Menyadari ketidakadilan yang memengaruhi perempuan, masyarakat adat, dan kelompok marginal lain menjadi basis riset kami dari awal. Dalam rangka mendukung finalisasi Rencana Aksi Gender CBD, para pakar dari Program Riset Hutan, Pepohonan dan Agroforestri CGIAR (FTA) bekerja sama dengan Sekretariat CBD, menyusun materi untuk mendukung Kerangka Kerja Keanekaragaman Hayati Responsif Gender Pasca-2020. Kami bekerja erat dengan Masyarakat Adat – yang secara efektif menjaga lahan dengan fakta bahwa lahan yang mereka kuasai mencakup 80% keanekaragaman hayati tersisa di dunia, pada hanya 20% wilayah bumi. Salah satu contoh terbaru adalah peta interaktif manajemen hutan masyarakat oleh Masyarakat Adat Amazon Peru.

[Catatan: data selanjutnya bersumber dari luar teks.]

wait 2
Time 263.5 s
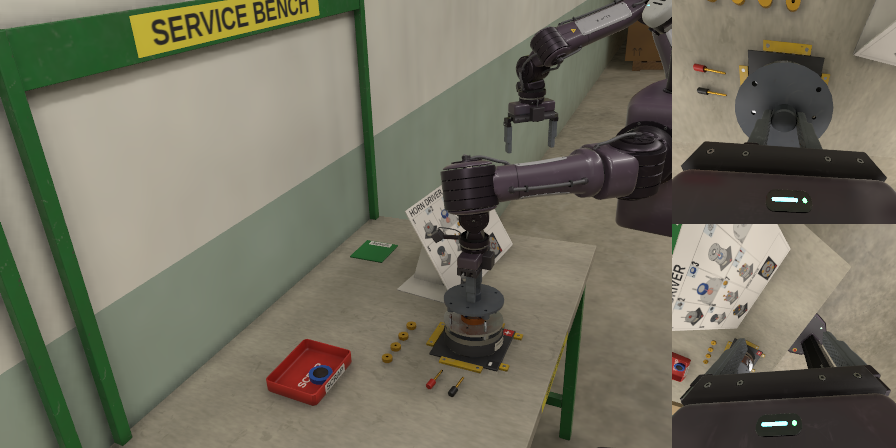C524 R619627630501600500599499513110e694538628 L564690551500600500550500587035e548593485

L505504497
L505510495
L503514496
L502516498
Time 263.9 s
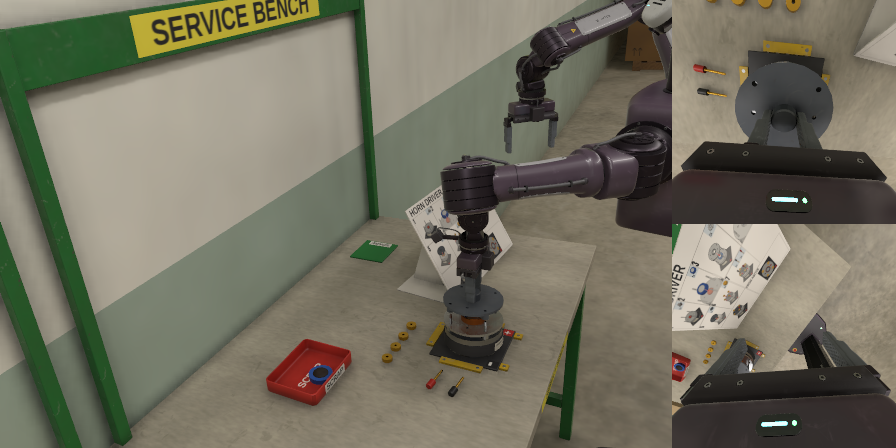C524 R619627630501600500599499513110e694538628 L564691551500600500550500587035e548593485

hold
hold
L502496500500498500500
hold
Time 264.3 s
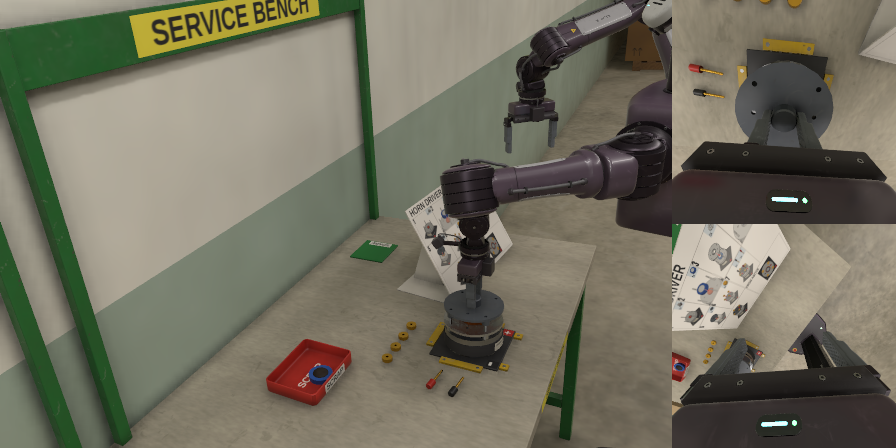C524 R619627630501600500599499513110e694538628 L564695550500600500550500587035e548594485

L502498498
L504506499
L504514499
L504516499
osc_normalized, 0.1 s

Agar bermanfaat dan berdaya guna, riset perlu dipaketkan menjadi alat bagi praktisi dan pengambil kebijakan. CIFOR-ICRAF merupakan pusat keeunggulan global, kesehatan tanah dan restorasi lahan, dengan keunggulan laboratorium tanah hidup, sumber daya genetik pohon, serta beragam perangkat seperti Wahana Pengetahuan Pohon Global, Peta Data Daging Satwa Liar, dan Portal Bentang Alam. Terakhir, dikembangkan oleh Afrika untuk masyarakat Afrika, Konsorsium Tanaman Afrika Belum Termanfaatkan menyusun sekuens genome 101 tanaman pangan tradisional Afrika untuk memfasilitasi peningkatan genetik dan menurunkan angka stunting akibat malnutrisi – salah satu isu sentral riset daging satwa liar kami.

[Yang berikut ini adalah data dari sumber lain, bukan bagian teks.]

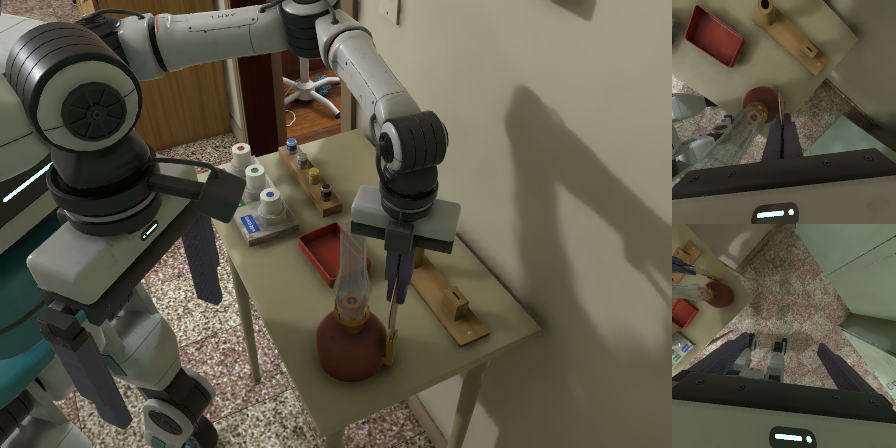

Jadi, baik di hutan, lahan pertanian, lahan basah atau kering, kami bekerja untuk melindungi keanekaragaman hayati dan integritas ekosistem bagi kebaikan keanekaragaman hayati dan manusia. Keanekaragaman hayati bukanlah sekadar opsi ‘baik untuk dimiliki’ – tetapi sangat penting bagi keberlangsungan kita, sebagaimana ditunjukkan dalam estimasi kelompok asuransi Swiss Re, bahwa 55% GDP global bergantung pada ekosistem sehat dan sangat berfungsi.

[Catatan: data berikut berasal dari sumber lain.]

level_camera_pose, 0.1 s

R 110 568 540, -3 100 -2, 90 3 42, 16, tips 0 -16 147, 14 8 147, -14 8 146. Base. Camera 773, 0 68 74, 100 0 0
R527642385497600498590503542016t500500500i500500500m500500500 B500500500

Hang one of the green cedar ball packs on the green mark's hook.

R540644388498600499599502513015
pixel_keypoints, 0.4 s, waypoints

Meskipun begitu, sebagaimana baru dirilis dalam Status Pembiayaan Alam 2022 dari Program Lingkungan PBB (UNEP), dunia menghabiskan tiga kali lipat “aliran finansial negatif alam” dibanding perlindungan lingkungan. Namun, ditulis bahwa kehilangan keanekaragaman hayati bisa diredam, jika aliran dana pada Solusi Berbasis-Alam digandakan; yang sekaligus secara signifikan menurunkan emisi gas rumah kaca dan merestorasi hampir 1 miliar hektare lahan terdegradasi.
Memprioritaskan alam pada sektor swasta melalui kebijakan positif-alam dapat menarik lebih dari 10 triliun dolar AS dalam valuasi nilai bisnis baru per tahun dan menciptakan 395 juta lapangan kerja pada 2030, menurut Forum Ekonomi Dunia. Temuan dari studi 2020 menyatakan bahwa 60% kepunahan spesies dapat dihindari dengan merestorasi hanya 15% lahan terdegradasi, seraya lebih jauh mengurangi konversi ekosistem alami. Dalam kondisi 1 juta spesies terancam dan potensi kehilangan 30–50% dari seluruh spesies pada 2050, ini jadi berita gembira.
Sayangnya, keanekaragaman hayati tidak cocok untuk masuk neraca keuangan. Meski benar bahwa sejumlah spesies terancam dapat dipulihkan, belum ada ‘timbal balik keanekaragaman hayati’. Menyelamatkan spesies kura-kura di satu bagian dunia tidak bisa mengganti kehilangan penghidupan, pangan, kesehatan, atau manfaat kultural bagi masyarakat yang bergantung pada sebuah ekosistem, seperti hutan Amazon, yang runtuh akibat kehilangan spesies kunci secara cepat. Kepunahan itu permanen, ekosistem itu kompleks, dan kita mendekati sejumlah titik kritis yang akan mengubah bumi yang kita tinggali menjadi tidak ramah.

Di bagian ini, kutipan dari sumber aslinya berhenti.